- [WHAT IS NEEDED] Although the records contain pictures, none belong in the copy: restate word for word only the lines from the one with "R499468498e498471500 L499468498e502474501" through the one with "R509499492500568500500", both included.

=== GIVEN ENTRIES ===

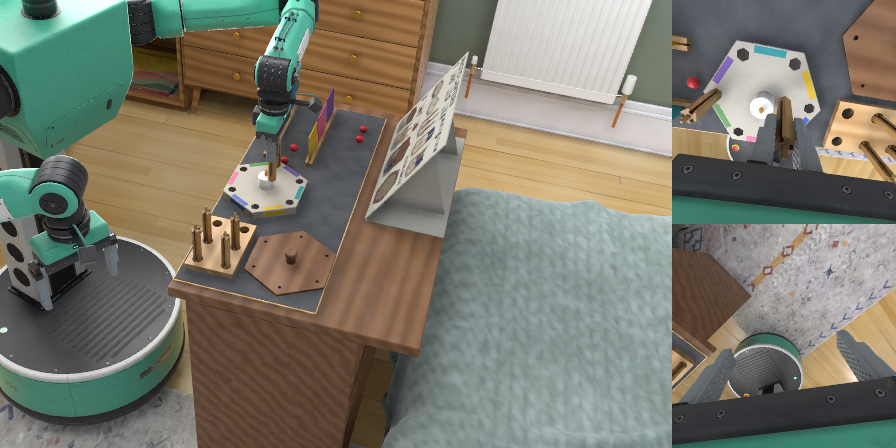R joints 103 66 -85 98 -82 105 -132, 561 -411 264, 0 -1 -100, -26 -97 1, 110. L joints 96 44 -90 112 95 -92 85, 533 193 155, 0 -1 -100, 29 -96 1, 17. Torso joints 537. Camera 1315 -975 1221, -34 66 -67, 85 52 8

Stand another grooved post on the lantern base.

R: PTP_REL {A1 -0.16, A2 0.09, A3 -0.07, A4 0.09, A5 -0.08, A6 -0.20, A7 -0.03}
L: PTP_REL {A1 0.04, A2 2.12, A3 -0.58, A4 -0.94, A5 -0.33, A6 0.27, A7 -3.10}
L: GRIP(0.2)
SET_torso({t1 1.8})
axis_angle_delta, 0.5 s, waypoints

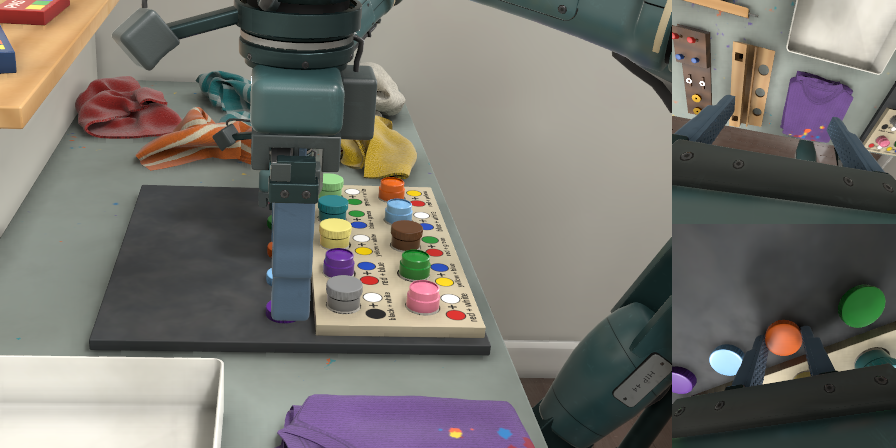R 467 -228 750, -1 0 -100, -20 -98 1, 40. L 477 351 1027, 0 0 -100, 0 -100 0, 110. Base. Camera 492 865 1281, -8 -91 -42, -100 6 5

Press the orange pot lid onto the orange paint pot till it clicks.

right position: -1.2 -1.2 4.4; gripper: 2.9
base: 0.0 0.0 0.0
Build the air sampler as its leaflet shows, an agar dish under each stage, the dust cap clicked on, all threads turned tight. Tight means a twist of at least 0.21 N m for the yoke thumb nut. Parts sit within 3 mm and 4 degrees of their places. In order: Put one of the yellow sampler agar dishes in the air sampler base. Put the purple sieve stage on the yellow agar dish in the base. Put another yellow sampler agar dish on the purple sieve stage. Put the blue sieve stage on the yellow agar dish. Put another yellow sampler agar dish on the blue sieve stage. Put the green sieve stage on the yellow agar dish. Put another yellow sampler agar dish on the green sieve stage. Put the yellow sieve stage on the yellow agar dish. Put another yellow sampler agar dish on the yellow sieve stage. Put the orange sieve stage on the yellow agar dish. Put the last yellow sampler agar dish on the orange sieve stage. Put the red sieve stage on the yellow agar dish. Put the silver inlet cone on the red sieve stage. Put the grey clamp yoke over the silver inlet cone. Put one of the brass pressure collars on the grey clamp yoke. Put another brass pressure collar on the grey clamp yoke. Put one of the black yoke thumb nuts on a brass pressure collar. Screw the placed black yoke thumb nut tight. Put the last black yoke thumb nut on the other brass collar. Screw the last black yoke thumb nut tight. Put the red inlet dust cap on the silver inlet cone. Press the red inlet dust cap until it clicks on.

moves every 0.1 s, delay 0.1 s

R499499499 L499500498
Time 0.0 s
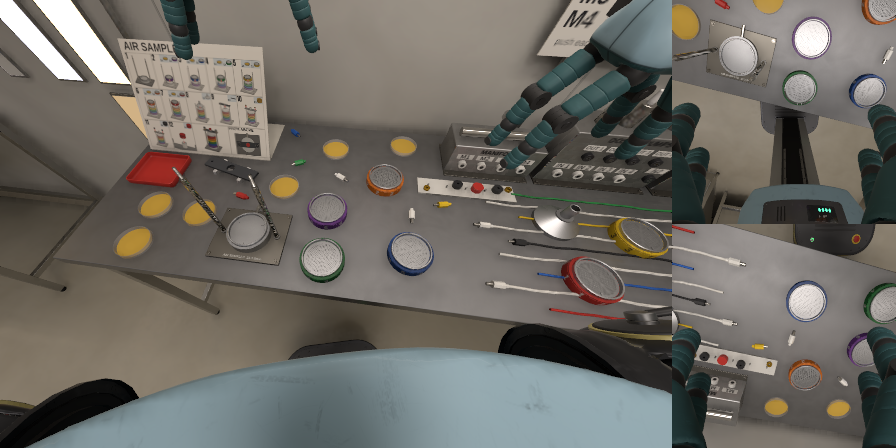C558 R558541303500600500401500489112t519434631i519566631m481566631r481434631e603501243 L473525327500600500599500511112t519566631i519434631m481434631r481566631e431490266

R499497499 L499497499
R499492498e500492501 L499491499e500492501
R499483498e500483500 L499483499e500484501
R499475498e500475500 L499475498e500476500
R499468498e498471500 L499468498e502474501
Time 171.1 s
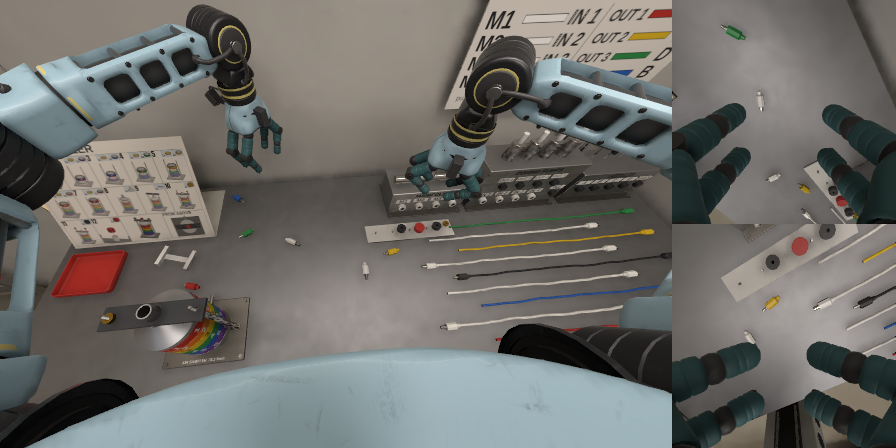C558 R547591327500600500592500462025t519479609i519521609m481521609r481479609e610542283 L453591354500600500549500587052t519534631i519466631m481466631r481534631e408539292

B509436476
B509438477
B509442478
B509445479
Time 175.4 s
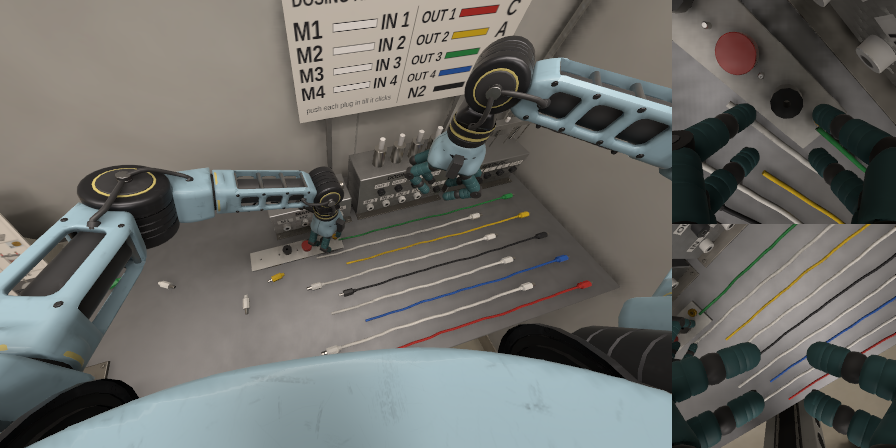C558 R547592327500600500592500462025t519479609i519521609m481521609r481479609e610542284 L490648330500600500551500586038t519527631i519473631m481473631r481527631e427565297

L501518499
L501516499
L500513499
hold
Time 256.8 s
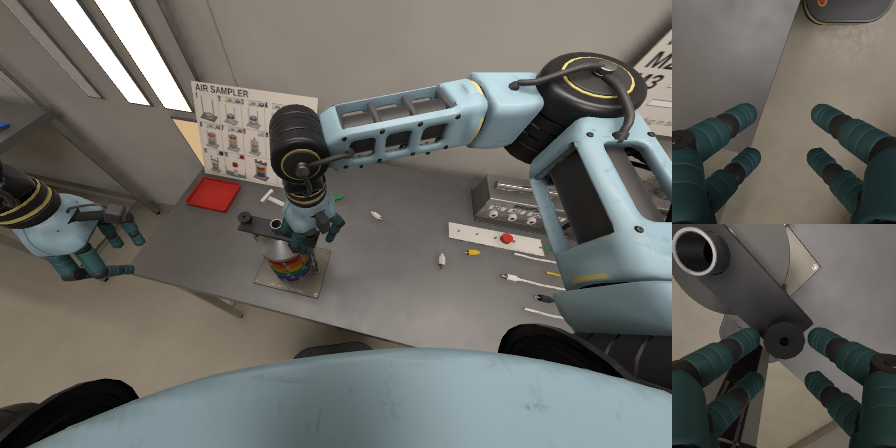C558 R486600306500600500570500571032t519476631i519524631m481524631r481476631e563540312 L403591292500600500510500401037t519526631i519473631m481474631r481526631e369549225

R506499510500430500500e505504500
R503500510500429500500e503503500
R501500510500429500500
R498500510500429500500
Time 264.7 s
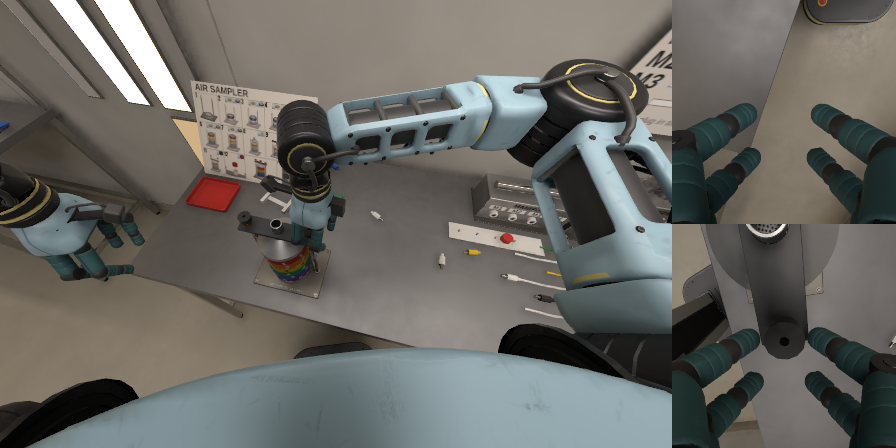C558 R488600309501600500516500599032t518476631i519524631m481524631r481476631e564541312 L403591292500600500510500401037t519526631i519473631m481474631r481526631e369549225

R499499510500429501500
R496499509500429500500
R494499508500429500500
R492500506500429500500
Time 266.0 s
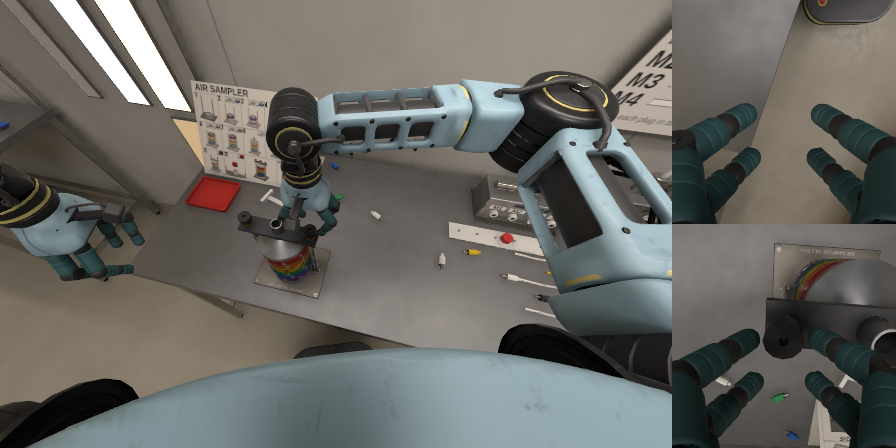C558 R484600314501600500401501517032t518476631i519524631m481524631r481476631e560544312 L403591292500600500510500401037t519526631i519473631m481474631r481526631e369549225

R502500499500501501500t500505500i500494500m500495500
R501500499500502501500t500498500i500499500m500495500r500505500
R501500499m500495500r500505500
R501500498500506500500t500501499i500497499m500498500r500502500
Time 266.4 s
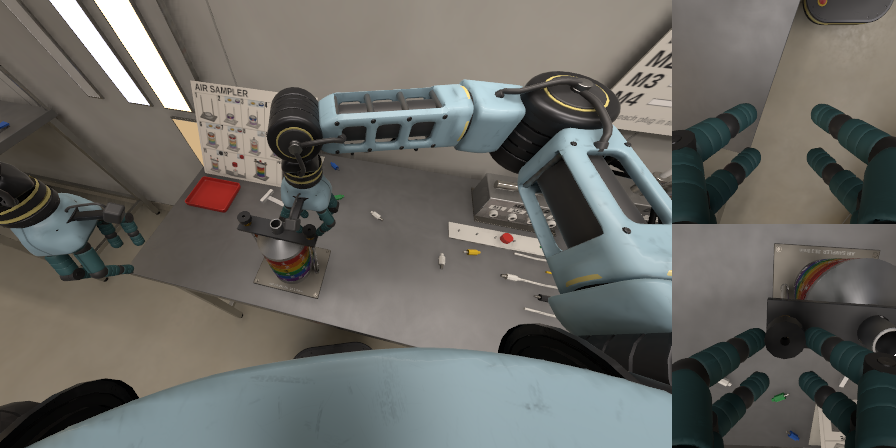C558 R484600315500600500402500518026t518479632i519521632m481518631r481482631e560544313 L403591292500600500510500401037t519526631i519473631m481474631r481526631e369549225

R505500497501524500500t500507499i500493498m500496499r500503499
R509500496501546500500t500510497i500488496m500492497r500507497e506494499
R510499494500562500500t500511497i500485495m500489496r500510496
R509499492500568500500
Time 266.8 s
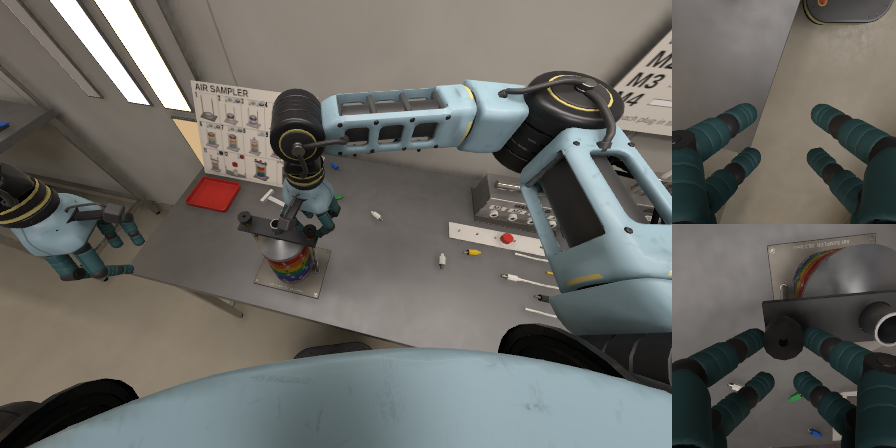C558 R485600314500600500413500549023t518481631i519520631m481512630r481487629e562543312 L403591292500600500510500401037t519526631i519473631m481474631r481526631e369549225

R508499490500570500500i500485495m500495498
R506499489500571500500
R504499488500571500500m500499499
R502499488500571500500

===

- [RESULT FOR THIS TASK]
R499468498e498471500 L499468498e502474501
Time 171.1 s
C558 R547591327500600500592500462025t519479609i519521609m481521609r481479609e610542283 L453591354500600500549500587052t519534631i519466631m481466631r481534631e408539292

B509436476
B509438477
B509442478
B509445479
Time 175.4 s
C558 R547592327500600500592500462025t519479609i519521609m481521609r481479609e610542284 L490648330500600500551500586038t519527631i519473631m481473631r481527631e427565297

L501518499
L501516499
L500513499
hold
Time 256.8 s
C558 R486600306500600500570500571032t519476631i519524631m481524631r481476631e563540312 L403591292500600500510500401037t519526631i519473631m481474631r481526631e369549225

R506499510500430500500e505504500
R503500510500429500500e503503500
R501500510500429500500
R498500510500429500500
Time 264.7 s
C558 R488600309501600500516500599032t518476631i519524631m481524631r481476631e564541312 L403591292500600500510500401037t519526631i519473631m481474631r481526631e369549225

R499499510500429501500
R496499509500429500500
R494499508500429500500
R492500506500429500500
Time 266.0 s
C558 R484600314501600500401501517032t518476631i519524631m481524631r481476631e560544312 L403591292500600500510500401037t519526631i519473631m481474631r481526631e369549225

R502500499500501501500t500505500i500494500m500495500
R501500499500502501500t500498500i500499500m500495500r500505500
R501500499m500495500r500505500
R501500498500506500500t500501499i500497499m500498500r500502500
Time 266.4 s
C558 R484600315500600500402500518026t518479632i519521632m481518631r481482631e560544313 L403591292500600500510500401037t519526631i519473631m481474631r481526631e369549225

R505500497501524500500t500507499i500493498m500496499r500503499
R509500496501546500500t500510497i500488496m500492497r500507497e506494499
R510499494500562500500t500511497i500485495m500489496r500510496
R509499492500568500500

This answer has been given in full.